Of course, as Mr. Hubbard recognized, the key to avoiding drugs and crime—and to succeeding at nearly every aspect of life—is to become educated. Applied Scholastics, a non-denominational organization that consists of more than 1,000 groups in 72 countries, dramatically improves students’ chances to become educated, productive adults by utilizing Mr. Hubbard’s Study Technology, which teaches people how to learn so they can become proficient in any walk of life.
Beyond these answers is the program that embodies the Church’s religious social mission, the Scientology Volunteer Ministers (VMs). The motto of the VMs is, simply, “Something can be done about it.” The program comprises an array of tools to that end—from how to better communication, handle conflicts and overcome study problems, to how to improve organization and spiritually relieve illness and injury. Mr. Hubbard created the VM program as a vanguard in interfaith efforts to offer a hand to those in need, regardless of circumstances, location, race, creed or ethnicity.

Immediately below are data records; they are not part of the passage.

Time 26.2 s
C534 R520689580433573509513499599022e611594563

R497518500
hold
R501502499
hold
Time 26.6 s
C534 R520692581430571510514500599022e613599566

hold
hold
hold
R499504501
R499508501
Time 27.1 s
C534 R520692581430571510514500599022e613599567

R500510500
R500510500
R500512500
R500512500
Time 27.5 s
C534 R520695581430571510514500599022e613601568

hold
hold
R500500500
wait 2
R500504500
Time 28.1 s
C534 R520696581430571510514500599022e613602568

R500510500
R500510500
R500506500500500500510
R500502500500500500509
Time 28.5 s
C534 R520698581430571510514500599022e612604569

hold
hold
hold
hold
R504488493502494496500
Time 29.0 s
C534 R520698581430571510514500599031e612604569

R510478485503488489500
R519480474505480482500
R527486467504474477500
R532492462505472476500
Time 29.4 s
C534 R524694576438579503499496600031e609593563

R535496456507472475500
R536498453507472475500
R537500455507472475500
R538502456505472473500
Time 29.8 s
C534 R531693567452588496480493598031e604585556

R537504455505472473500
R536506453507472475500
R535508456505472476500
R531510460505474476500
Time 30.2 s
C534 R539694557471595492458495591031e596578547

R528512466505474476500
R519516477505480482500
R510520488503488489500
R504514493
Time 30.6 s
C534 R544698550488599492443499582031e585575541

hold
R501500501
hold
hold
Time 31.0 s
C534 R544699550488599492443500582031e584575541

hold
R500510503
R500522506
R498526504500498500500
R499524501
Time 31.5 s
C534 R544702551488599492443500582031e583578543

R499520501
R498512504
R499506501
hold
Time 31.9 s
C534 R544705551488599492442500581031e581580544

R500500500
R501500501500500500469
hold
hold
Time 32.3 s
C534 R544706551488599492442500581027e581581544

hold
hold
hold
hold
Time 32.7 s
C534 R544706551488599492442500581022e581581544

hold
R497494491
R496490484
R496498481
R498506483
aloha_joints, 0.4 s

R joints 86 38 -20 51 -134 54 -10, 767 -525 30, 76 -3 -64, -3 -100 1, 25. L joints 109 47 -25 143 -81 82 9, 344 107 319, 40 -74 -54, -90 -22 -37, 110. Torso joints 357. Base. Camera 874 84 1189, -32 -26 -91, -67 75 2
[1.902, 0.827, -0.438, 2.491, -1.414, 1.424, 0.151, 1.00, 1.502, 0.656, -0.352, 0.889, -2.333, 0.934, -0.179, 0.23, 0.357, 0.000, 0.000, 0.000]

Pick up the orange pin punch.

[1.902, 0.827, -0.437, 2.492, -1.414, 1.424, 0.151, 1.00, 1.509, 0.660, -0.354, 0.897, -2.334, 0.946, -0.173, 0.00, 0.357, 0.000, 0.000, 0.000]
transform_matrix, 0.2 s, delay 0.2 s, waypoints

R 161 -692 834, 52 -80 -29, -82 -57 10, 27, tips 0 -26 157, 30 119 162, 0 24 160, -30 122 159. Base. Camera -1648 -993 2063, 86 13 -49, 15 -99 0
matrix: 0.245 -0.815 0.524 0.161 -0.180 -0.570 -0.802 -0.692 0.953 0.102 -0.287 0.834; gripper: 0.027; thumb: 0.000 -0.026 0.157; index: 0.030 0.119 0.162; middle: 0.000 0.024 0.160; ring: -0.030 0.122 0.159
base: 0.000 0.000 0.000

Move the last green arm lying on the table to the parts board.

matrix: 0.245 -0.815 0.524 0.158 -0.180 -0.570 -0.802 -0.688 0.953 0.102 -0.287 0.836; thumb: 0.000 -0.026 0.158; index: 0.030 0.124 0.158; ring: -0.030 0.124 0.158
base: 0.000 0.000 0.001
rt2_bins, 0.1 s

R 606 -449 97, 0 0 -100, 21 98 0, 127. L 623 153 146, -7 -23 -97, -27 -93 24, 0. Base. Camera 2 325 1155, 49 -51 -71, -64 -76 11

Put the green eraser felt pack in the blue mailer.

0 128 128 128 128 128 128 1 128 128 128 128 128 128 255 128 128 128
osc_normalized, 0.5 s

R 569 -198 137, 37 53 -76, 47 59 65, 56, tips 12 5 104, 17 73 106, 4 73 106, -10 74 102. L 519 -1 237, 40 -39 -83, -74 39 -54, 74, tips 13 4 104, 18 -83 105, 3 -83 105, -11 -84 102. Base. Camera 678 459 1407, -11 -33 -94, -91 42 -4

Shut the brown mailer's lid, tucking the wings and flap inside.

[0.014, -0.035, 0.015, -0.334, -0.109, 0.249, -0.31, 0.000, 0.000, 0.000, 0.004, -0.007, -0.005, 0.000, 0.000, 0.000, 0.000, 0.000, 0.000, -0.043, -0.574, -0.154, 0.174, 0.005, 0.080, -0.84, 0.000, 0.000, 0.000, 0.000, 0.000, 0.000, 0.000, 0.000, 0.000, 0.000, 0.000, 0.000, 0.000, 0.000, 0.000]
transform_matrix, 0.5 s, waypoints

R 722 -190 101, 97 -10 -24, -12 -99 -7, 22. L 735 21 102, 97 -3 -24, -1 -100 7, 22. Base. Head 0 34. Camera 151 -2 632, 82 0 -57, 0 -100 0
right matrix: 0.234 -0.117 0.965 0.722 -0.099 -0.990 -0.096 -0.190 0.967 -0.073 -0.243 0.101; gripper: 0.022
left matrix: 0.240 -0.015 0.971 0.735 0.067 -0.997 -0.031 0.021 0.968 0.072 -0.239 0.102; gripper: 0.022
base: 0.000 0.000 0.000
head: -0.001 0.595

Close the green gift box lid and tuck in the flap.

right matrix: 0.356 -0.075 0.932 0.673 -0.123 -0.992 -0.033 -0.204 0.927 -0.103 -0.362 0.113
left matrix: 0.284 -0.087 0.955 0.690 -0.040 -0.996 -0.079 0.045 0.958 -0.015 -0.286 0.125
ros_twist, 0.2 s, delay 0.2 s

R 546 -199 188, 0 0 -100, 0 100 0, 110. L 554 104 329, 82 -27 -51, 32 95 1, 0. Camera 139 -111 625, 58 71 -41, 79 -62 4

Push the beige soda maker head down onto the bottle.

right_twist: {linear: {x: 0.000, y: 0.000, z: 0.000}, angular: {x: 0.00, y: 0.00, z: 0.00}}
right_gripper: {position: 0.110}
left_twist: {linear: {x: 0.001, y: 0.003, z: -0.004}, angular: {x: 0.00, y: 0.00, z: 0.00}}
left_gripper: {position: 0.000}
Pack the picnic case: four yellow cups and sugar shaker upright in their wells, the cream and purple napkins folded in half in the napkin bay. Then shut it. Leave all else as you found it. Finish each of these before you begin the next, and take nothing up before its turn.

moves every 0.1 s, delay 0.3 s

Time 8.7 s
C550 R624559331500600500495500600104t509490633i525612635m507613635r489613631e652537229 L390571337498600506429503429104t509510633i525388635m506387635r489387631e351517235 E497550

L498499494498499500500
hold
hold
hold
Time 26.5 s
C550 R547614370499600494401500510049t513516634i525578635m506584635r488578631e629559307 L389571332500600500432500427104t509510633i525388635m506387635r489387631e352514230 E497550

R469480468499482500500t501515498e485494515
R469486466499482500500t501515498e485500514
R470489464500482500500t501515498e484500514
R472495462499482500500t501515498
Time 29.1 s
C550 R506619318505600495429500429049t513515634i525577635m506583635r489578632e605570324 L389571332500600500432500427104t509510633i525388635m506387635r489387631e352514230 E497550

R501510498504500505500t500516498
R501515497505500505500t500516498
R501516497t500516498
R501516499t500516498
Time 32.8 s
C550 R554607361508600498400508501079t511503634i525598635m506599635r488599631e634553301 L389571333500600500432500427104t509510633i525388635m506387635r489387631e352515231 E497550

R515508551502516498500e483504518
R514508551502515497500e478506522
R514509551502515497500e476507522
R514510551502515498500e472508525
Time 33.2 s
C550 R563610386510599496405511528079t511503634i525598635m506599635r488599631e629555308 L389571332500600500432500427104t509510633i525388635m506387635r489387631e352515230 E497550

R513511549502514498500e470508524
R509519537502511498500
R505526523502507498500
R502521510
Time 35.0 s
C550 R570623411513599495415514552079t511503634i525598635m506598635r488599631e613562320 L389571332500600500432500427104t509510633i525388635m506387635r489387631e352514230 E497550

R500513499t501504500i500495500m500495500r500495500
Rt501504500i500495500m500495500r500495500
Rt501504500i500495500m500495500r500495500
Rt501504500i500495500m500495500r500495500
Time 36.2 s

When natural or man-made disasters demolish people’s best-laid plans, Volunteer Ministers provide assistance and help them to rebuild their lives. The program has grown into one of the largest independent international relief forces in the world. The Scientology Disaster Response Team now collaborates with more than 1,000 organizations and has served at every major disaster this century.
As productive as 2016 has been, the outreach and good works of the Church’s global humanitarian force will certainly continue to grow next year and every year thereafter.